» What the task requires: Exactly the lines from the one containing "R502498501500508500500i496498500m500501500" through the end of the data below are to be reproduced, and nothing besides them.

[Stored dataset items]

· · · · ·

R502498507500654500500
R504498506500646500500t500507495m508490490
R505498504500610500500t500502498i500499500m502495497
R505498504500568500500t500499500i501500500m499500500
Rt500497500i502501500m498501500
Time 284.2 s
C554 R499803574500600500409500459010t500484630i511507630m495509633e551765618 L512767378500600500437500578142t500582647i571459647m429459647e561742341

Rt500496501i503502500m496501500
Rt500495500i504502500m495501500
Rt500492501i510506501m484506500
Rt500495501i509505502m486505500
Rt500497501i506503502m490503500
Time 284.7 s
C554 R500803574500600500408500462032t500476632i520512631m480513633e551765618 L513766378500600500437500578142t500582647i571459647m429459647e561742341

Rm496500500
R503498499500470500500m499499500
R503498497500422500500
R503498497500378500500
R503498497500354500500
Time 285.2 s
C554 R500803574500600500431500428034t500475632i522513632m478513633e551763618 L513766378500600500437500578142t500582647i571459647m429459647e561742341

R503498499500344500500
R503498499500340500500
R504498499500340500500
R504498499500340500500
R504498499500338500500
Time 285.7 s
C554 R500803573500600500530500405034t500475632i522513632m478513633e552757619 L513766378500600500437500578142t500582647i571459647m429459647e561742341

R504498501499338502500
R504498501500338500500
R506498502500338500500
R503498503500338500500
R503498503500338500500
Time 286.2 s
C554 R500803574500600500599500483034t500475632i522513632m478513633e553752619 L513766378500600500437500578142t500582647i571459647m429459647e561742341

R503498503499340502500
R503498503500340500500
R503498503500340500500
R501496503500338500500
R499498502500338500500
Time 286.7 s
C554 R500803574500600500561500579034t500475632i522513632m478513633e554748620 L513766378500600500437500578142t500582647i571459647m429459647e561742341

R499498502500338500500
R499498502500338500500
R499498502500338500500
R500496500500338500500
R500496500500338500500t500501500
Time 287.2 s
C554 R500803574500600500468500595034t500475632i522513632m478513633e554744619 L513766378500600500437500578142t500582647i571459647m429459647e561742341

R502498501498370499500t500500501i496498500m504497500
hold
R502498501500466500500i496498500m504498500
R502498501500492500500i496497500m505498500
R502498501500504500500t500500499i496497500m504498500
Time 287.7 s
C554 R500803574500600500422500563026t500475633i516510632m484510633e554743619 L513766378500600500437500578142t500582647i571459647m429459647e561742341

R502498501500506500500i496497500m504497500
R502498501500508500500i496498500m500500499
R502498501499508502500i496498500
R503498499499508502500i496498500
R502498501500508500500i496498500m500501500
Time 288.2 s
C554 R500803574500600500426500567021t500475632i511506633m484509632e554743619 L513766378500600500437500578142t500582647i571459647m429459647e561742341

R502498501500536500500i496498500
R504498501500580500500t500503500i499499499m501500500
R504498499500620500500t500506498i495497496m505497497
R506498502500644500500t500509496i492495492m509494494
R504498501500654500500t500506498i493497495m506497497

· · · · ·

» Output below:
R502498501500508500500i496498500m500501500
Time 288.2 s
C554 R500803574500600500426500567021t500475632i511506633m484509632e554743619 L513766378500600500437500578142t500582647i571459647m429459647e561742341

R502498501500536500500i496498500
R504498501500580500500t500503500i499499499m501500500
R504498499500620500500t500506498i495497496m505497497
R506498502500644500500t500509496i492495492m509494494
R504498501500654500500t500506498i493497495m506497497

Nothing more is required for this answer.